原告は、弁護士費用のほかに、訴訟に関する費用として印紙代、切手代等金三万円を請求しているが、その印紙代および切手代が、本訴の裁判費用のそれであるならば、それは本訴の訴訟費用の中に含まれるものであり、従つて、民事訴訟法第九五条により裁判所において当然訴訟費用の裁判によつてその負担者を定めることになるものであつて、その結果被告らの負担に決定した分については、原告において、訴訟費用額確定決定を経て被告らに対し償還を求めることができることになるので、これと別個に当該訴訟における訴訟費用について実体法上の原因にもとづき更に重複して給付判決を求めるのは全く不必要なことであり、権利保護の利益を欠くものというべきであるから、この請求は認められない。

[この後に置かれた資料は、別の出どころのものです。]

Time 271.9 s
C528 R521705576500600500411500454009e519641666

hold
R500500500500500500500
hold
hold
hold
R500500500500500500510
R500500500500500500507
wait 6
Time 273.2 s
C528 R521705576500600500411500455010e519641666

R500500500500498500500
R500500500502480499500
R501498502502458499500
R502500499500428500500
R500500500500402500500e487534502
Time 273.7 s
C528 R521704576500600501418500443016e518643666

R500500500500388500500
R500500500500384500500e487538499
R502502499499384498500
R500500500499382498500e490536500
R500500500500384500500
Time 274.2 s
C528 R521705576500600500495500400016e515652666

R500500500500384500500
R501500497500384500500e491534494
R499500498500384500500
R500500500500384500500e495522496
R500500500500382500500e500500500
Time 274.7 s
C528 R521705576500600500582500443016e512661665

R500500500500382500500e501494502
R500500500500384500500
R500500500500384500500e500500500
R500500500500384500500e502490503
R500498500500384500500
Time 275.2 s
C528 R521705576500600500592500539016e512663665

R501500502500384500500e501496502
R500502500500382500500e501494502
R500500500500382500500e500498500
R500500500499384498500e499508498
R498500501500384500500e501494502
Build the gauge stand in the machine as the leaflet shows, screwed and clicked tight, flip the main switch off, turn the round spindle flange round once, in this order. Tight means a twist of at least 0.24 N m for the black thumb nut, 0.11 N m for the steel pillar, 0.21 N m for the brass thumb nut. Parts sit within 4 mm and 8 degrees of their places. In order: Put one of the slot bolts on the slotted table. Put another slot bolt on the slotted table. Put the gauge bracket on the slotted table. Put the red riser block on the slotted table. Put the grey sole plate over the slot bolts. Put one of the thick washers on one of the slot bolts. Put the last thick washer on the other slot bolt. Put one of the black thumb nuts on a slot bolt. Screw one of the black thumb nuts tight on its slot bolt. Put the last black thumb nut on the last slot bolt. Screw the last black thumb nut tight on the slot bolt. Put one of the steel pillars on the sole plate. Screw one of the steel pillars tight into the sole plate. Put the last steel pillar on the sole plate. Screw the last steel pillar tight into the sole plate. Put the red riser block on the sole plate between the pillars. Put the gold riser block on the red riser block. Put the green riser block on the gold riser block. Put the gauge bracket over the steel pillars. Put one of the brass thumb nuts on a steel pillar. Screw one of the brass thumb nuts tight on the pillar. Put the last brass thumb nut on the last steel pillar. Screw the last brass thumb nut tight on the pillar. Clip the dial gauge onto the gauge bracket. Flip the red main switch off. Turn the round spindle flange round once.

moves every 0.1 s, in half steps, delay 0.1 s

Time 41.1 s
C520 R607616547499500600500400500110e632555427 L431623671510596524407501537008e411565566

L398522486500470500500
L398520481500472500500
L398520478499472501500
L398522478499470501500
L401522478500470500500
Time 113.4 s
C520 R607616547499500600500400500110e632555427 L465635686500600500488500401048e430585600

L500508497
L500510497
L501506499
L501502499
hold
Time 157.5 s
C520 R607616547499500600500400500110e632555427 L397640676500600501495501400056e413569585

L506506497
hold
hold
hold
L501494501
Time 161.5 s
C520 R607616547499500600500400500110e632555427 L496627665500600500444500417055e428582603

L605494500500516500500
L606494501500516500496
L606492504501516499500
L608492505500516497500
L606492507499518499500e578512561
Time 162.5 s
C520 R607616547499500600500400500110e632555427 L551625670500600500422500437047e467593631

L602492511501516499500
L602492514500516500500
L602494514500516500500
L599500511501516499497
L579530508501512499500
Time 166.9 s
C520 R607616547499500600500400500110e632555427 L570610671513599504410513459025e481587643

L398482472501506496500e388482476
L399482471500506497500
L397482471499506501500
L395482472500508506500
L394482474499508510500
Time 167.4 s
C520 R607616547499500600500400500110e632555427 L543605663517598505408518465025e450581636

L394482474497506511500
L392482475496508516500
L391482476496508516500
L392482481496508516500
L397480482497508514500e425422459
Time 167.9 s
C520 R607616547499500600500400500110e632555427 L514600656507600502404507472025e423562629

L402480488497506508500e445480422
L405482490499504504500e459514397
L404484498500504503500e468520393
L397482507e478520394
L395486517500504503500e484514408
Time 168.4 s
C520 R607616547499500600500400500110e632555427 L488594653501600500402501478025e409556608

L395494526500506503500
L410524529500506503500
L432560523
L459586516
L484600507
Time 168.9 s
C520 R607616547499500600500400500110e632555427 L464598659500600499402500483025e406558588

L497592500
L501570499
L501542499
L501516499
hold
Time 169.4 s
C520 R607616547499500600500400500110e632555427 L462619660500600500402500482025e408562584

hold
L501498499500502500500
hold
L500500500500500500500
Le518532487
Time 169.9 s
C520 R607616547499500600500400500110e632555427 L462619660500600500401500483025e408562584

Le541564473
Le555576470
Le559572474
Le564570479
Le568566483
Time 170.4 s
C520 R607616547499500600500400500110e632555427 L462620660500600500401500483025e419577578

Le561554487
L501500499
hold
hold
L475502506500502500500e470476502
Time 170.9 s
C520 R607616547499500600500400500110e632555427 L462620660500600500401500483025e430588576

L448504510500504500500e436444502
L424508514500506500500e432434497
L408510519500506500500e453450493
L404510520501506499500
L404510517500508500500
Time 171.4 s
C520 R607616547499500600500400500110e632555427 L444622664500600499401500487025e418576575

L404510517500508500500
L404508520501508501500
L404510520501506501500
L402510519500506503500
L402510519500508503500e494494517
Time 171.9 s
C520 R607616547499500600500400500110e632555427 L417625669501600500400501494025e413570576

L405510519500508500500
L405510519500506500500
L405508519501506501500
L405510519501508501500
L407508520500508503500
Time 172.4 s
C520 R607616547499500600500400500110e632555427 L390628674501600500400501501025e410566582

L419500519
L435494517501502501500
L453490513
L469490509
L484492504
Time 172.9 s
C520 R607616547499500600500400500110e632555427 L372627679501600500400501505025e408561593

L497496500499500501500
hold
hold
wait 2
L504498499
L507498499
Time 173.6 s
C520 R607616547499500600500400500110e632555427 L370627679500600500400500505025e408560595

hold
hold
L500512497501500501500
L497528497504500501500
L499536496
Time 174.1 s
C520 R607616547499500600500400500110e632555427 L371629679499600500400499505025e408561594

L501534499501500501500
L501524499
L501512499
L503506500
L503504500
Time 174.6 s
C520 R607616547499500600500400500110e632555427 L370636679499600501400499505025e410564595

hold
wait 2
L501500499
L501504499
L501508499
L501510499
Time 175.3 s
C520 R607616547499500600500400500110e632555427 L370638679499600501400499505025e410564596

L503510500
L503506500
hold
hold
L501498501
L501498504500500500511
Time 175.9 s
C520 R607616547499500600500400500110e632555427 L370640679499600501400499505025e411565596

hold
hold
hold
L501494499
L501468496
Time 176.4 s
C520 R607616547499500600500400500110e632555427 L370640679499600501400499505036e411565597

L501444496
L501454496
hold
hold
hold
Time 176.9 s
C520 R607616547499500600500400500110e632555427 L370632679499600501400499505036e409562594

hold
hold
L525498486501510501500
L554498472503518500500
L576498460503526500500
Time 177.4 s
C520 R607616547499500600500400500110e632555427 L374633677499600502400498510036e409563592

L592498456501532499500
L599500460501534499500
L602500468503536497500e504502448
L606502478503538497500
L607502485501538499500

また、右印紙代等が訴訟費用以外のものを意味するとしても、その具体的内容について何ら主張立証がないから、いずれにせよこの請求は失当である。

第六、結語

以上の理由により、原告の請求は、右第五項において損害賠償を認めた金額の合計金三八万四三七一円およびこれに対する各被告に対する訴状送達の翌日であることが記録上明白な昭和四五年六月一三日から支払済まで民法所定の年五分の割合の遅延損害金の限度で正当として認容し、その余は失当として棄却することとし、訴訟費用の負担につき民事訴訟法第九二条、第九三条を、仮執行の宣言につき同法第一九六条を、各適用して主文の通り判決する。